Литмир - Электронная Библиотека

Стужа

Было уже за полночь, когда они берегом реки поскакали прочь из города, на юг. Почти полная луна серебрила скованные морозом, бесснежные просторы. С рассветом сделали привал, отдохнули у костра и двинулись дальше, в молчании. О дороге расспросили двух старух, которым Кнут священник дал свое благословение, и бонда, который возил лес в оппдальских лесах и от благословения отказался. Но между собой не разговаривали, ехали в ожесточенном молчании, клириковом молчании, потому что Гест, оставив Нидарос, все время чувствовал горячечное возбуждение.

Впереди распахивались дали, высились горы, а к вечеру вдруг захолодало. Кнут священник молил Господа дать им пройти, прежде чем Он закует землю во льды, а одновременно молился за Геста, громким голосом называя его своим другом. Гест слушал и думал, что у священника тоже светлело на душе по мере того, как они удалялись от города.

Мало-помалу Кнут начал рассказывать о своей датской родине, о Хедебю, этой жемчужине многолюдных торговых городов, где кого только не встретишь — и вендов, и русичей, и саксов, и франков, не считая датчан и скандинавов всех мастей. В защищенной гавани всегда полным-полно изукрашенных кораблей, дома разрисованы, церкви с колоколами, а единоверцы могли в безопасности отправлять свое святое служение и летом, долгим и милостивым, как прощение, и зимою, что была короче самого малого греха; правда, южнее лежали земли враждебных саксов, но на пограничье тянулся мощный оборонительный вал — Датский вал, который конунг Харальд Синезубый[63] сперва потерял, однако ж затем отвоевал снова, не без помощи хладирского ярла Хакона, отца Эйрика, случилось это, когда Кнут священник был ребенком — вместе с двумя старшими братьями он ночевал в поле, как вдруг их накрыла какая-то тень и Кнут закашлялся. Они подумали, это облако, присмотрелись: нет, не облако, просто непроглядная тьма, черная ночь, которая вот только что была светлой, непорочно-синей, стало холодно, и кашлял Кнут все сильнее, кашлял кровью, как смертельно больной. Потом мрак рассеялся, кашель утих, Кнут снова сделался бодр и весел.

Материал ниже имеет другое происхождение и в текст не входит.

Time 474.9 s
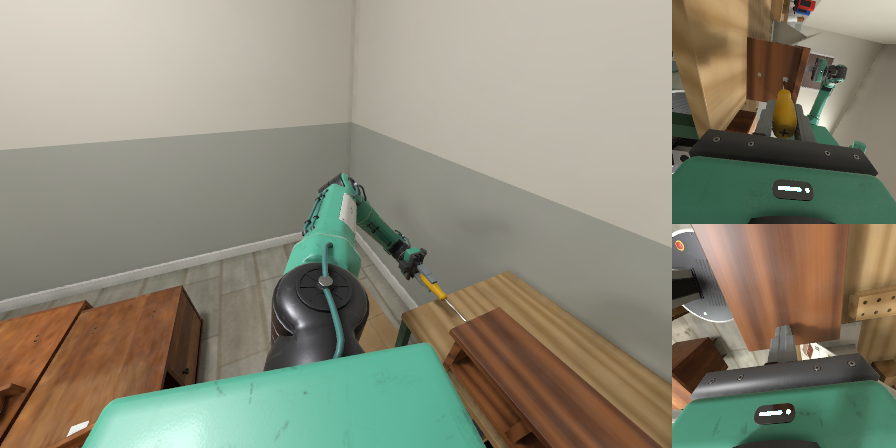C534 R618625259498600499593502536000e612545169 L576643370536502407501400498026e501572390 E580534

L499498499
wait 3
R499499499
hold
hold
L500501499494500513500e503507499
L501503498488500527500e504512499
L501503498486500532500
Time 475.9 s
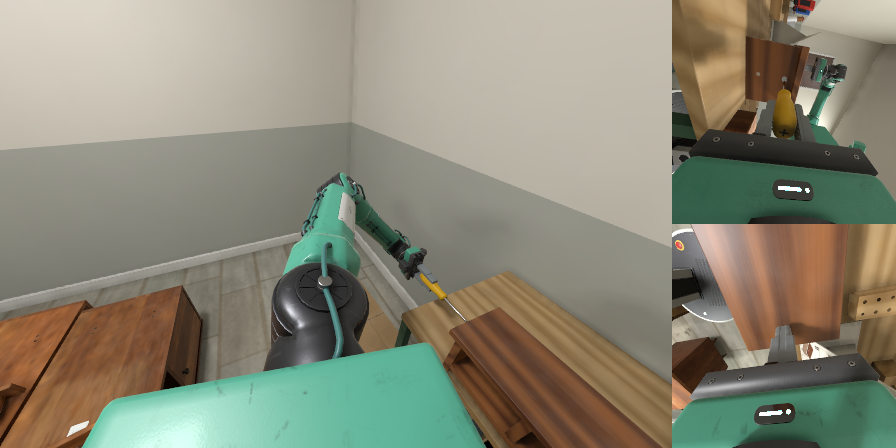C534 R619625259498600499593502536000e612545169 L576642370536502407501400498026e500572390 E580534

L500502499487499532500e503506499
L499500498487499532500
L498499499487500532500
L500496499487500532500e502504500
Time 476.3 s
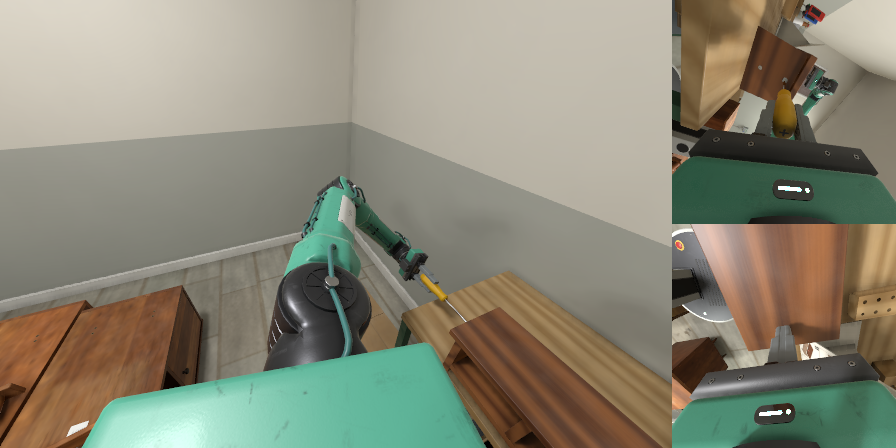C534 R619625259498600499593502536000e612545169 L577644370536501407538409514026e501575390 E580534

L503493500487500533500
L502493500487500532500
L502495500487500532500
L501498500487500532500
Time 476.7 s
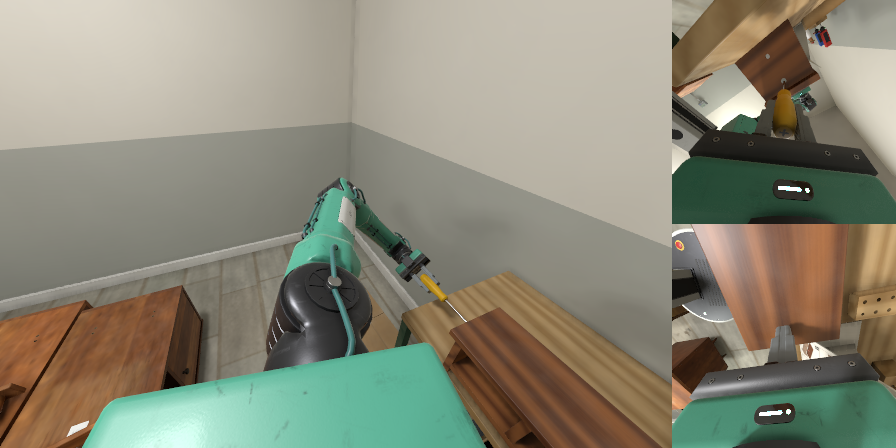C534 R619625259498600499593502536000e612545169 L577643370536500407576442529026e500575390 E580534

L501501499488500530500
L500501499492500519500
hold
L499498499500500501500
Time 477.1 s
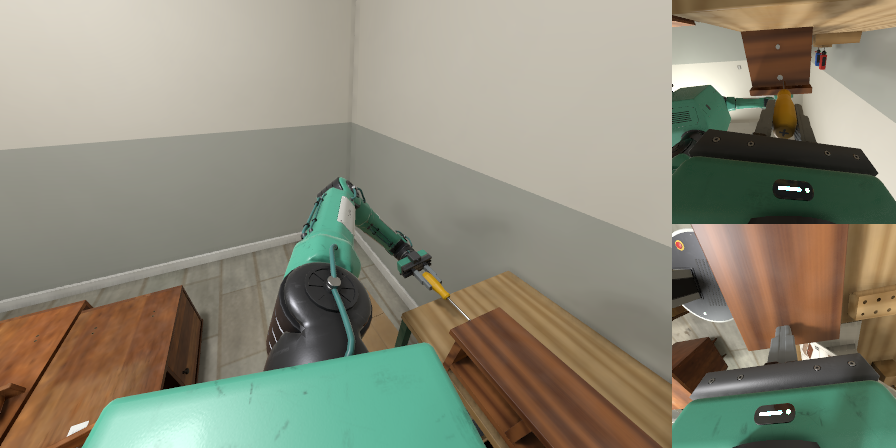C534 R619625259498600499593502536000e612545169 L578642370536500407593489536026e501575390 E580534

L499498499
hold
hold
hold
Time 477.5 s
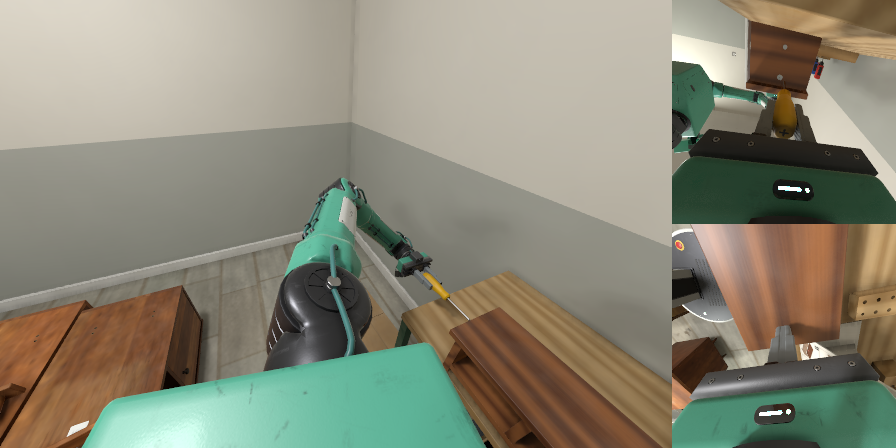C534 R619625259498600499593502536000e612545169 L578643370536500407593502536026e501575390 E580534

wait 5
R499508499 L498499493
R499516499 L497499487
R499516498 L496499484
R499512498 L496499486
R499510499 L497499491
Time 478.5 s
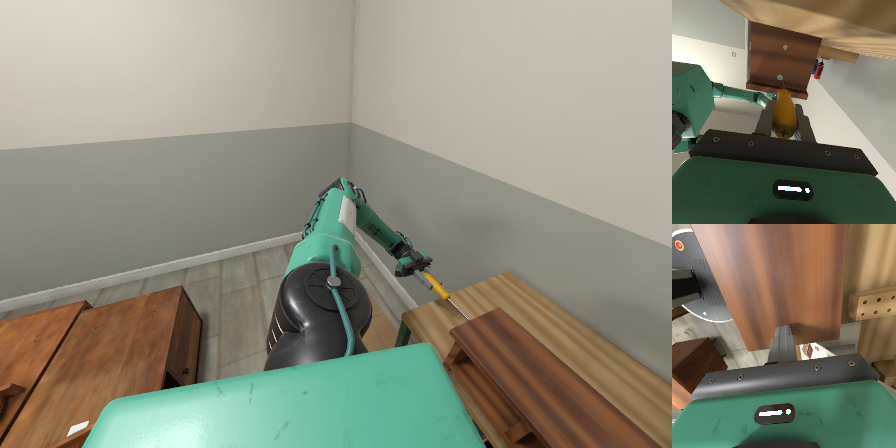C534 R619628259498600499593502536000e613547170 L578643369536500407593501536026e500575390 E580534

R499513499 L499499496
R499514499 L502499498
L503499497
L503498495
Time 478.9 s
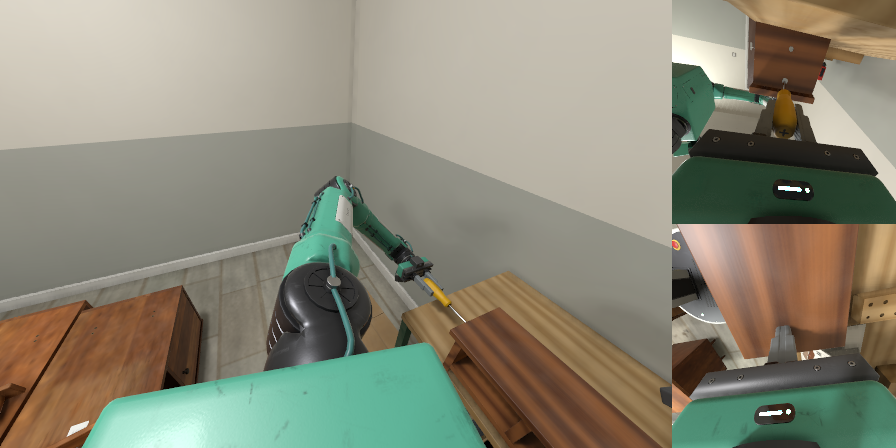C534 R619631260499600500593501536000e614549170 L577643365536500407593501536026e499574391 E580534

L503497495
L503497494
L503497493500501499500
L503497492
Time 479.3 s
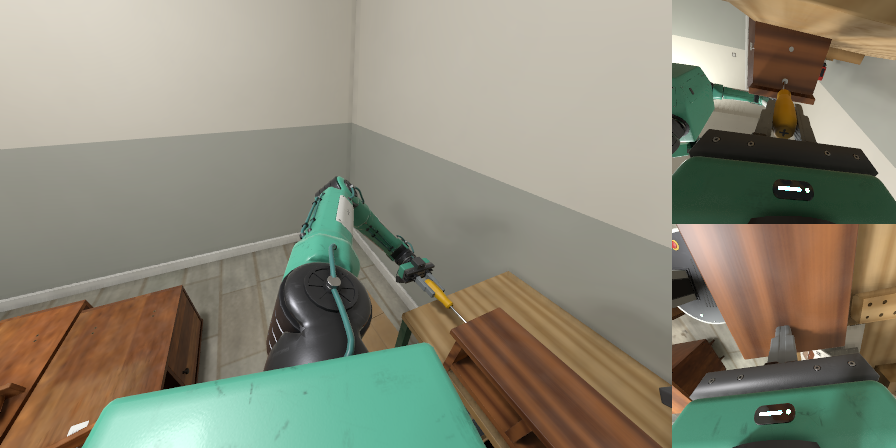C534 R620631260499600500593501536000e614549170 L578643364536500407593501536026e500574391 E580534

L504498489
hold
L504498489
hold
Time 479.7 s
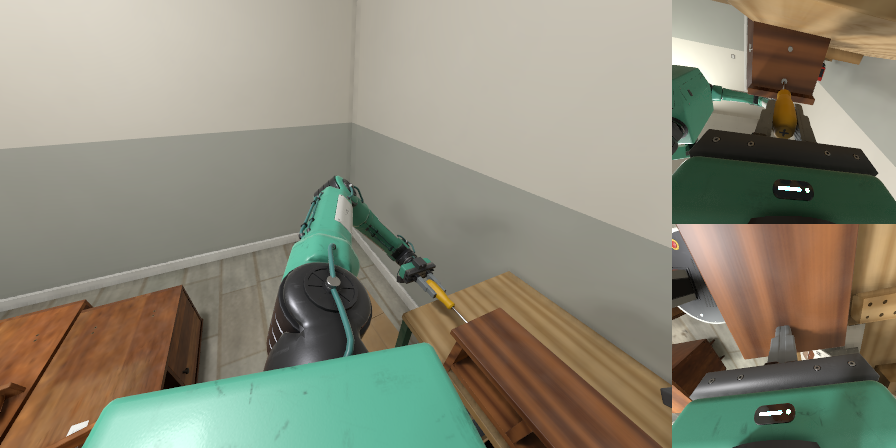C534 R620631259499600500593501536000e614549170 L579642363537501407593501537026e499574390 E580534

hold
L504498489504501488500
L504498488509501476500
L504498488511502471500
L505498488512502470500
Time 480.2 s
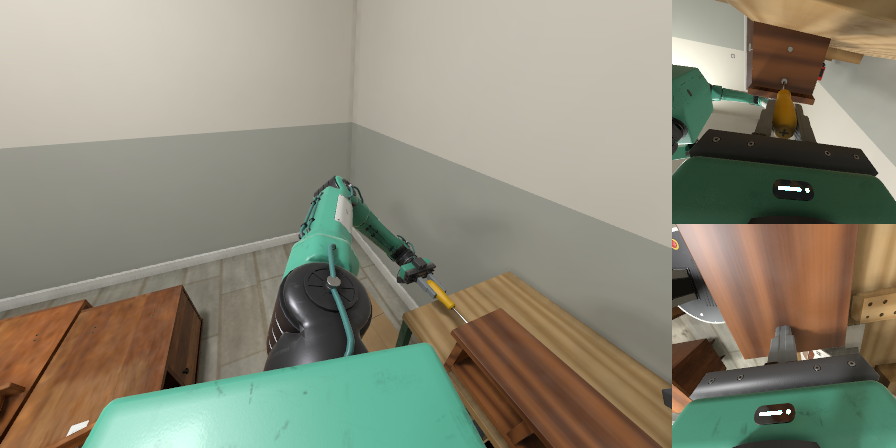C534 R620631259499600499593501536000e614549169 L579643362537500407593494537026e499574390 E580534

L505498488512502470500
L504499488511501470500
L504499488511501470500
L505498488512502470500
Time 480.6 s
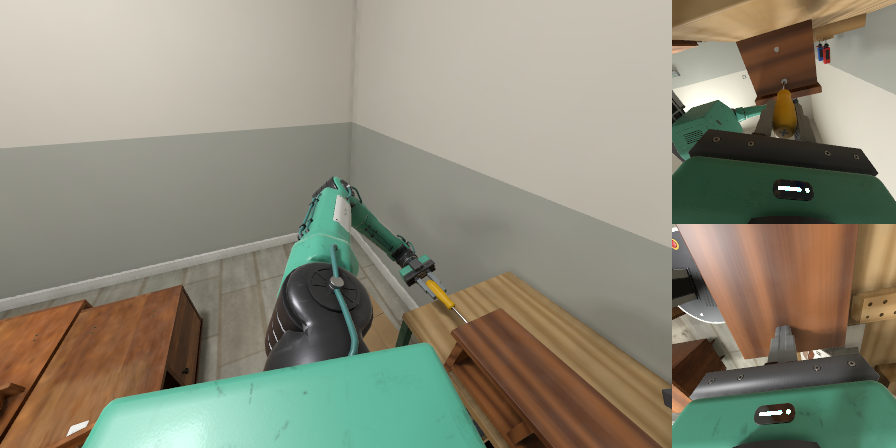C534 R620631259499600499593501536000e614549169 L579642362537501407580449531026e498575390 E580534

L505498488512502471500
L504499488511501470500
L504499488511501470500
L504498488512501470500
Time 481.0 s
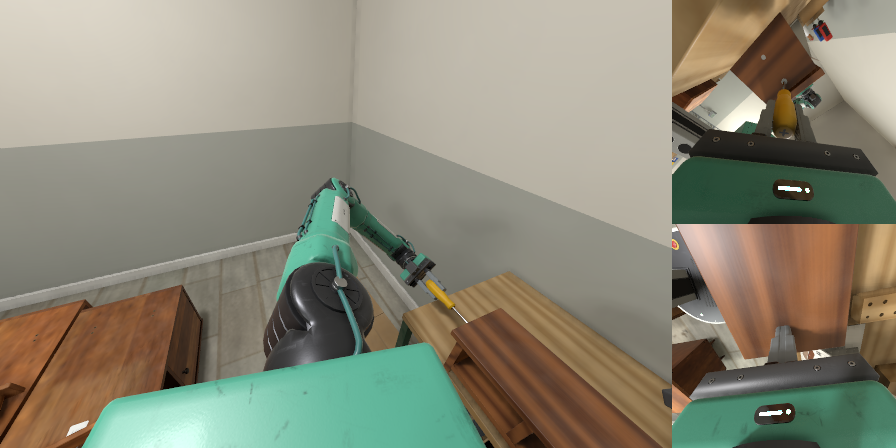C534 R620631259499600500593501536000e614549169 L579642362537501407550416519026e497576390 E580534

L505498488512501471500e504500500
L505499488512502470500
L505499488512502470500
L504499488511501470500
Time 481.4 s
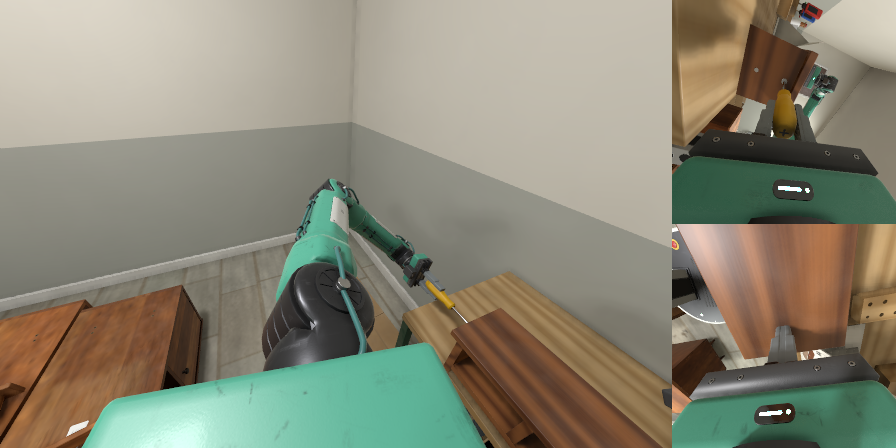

Позднее они узнали, что тем вечером к югу от Хедебю случилась большая сеча, в которой с обеих сторон полегли тысячи воинов. Братья засвидетельствовали и мрак, и непонятый Кнутов кашель, обнаружились и следы крови, и в итоге Кнут оказался под покровительством городского священника, заделался его учеником, потом попал в Англию, обретался среди ближайшего окружения короля Адальрада, когда конунг Олав сын Трюггви прибыл туда и был крещен самим королем.

С тех пор Кнут сопровождал Олава, исполняя свое назначение, находился бок о бок с норвежским конунгом-миссионером, среди двух десятков других клириков, в большинстве англосаксов. Последовал за Олавом на север, на Оркнейские острова, а оттуда в Норвегию.

После гибели Олава Кнут священник тщетно бился над одной загадкой, не мог найти ответа на вопрос, почему Господь не излечил его от гложущей тоски по родине. Он все время думал о жизни и о лете в Хедебю, о семье, о которой давным-давно не слыхал, знакомые лица всплывали в памяти, картины детства.

Конечно, Писание гласило, что вера требует мученичества, однако «martyres non facit poena sed causa»,[64] может, и Гест вот так же думает об Исландии?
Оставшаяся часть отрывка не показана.